- Norwegian Theatrical poster
- Directed by: Ole Bornedal
- Written by: Herbjørg Wassmo (novel) Ole Bornedal
- Produced by: Paulo Branco
- Starring: Maria Bonnevie Mads Mikkelsen Gérard Depardieu Christopher Eccleston
- Music by: Marco Beltrami
- Distributed by: Columbia TriStar Film Distributors International
- Release date: 8 March 2002 (Norway);
- Running time: 125 minutes
- Language: English
- Budget: NOK 141,000,000
- Box office: $2.4 million (Norway)

= I Am Dina =

2002 Scandinavian film

I Am Dina is a 2002 Norwegian-Swedish-Danish film directed by Ole Bornedal. It is based on the 1989 book Dinas bok (Dina's Book) by Herbjørg Wassmo. It was one of the most high-profile films in Norwegian movie history.

== Plot ==
In Northern Norway during the 1860s, a little girl named Dina accidentally causes boiling lye to spill over her mother at the laundry, causing her mother's death. Overcome with grief, her father refuses to raise her, leaving her in the care of the household servants. Dina grows up wild and unmanageable, with her only friend being the stable boy, Tomas. She summons her mother's ghost and develops a strange fascination with death as well as a passion for living. Family friend Jacob encourages Dina's father to hire a tutor, Lorch, who introduces her to the cello. When Jacob asks for Dina's hand in marriage, Dina refuses. Her outraged father slaps her, prompting Dina to attack him. Knowing that Lorch and Dina have grown close, her father retaliates by sending Lorch away, devastating Dina. Unable to come to terms with Lorch's departure, Dina nearly kills Lorch in a fit of insanity.

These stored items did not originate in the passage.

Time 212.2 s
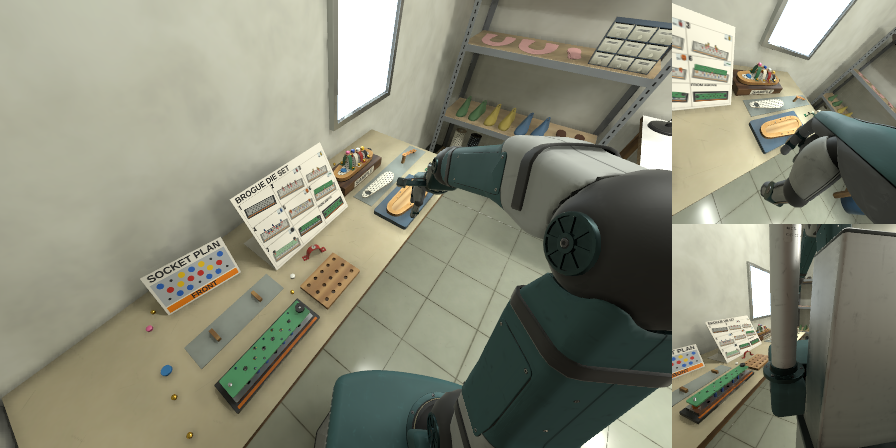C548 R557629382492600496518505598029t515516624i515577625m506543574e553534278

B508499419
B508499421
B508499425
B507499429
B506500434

When Dina is old enough, she marries Jacob and moves to Reinsnes, a port he runs with his mother, Karen, and his stepsons Niels and Anders. Niels dislikes Dina's eccentricity, and that she has taken over accounting duties at Reinsnes. When Jacob tries to fix the roof of his mistress' house, he falls and breaks his leg. The injury results in gangrene poisoning. As Jacob's health worsens, Dina takes him on a sled to the top of a cliff and pushes him off to his death, hoping to end his suffering and send him to a better place. Jacob's death reunites her with Tomas and the two have a passionate affair. Several months later, she gives birth to a baby boy that she names Benjamin, presumably her offspring with Tomas. She then learns of Lorch's death when the latter bequeaths her his cello.

Some years later, as a child, Benjamin accidentally sets fire to the barn. Dina falls in love with a courageous, handsome Russian named Zhukovsky, who rushes into the burning barn to save her beloved horses. It turns out Zhukovsky had seen Dina several years ago in Bergen and was smitten by her, and he has come to Reinsnes to court her. However, he leaves suddenly and Dina forces herself on Tomas.

While drunk, Niels rapes and impregnates a servant named Stina. When Dina finds out, she issues an ultimatum to Niels: marry Stina or leave for America. Niels will not countenance marrying a servant, but cannot afford to leave for America, since Dina has confiscated his savings and gave a third of his money to Stina. Zhukovsky returns to Reinsnes to take a prisoner back to Bergen. When a drunken and penniless Niels staggers into the house, Dina announces that he will soon be leaving for America. Niels asks Stina to marry him, but she refuses. Overcome with despair, Niels hangs himself.

Dina's father tells Dina that Zhukovsky is an anarchist involved in a plot against the King, and has been sentenced to hang. A distraught Dina rushes to Bergen and attempts to exonerate Zhukovsky. However, when she visits him in prison and her visiting time is up, Dina attacks the guards. They savagely beat her in retaliation, causing her to lose her baby with Zhukovsky. On the way back to Reinsnes, she is saved by Anders, who stops her bleeding. Despite this violent event, Dina's appeal is successful. Zhukovsky is released and he disappears afterwards. Several weeks later, Dina nearly drowns while teaching Benjamin how to sail. Luckily, she is saved by Zhukovsky who is on a nearby steamer. In her near-death state, she dreams that Zhukovsky announces that he is leaving her again and she kills him. Dina regains consciousness and asks if he is going to leave her. Zhukovsky says he will always be leaving her, though he says he will always be coming back.

== Production ==
=== Casting ===
Though the movie is set in 1860s Norway, all the dialogue is in English, resulting in a variety of accents throughout the movie.

There was some controversy surrounding the casting of the movie, as it was felt by many that Gørild Mauseth was the right choice for the part. In the end the casting of Maria Bonnevie was accepted.

=== Filming ===
The film is shot on location in Kjerringøy, in the present-day municipality of Bodø, in Nordland, Norway, and features spectacular fjord scenery.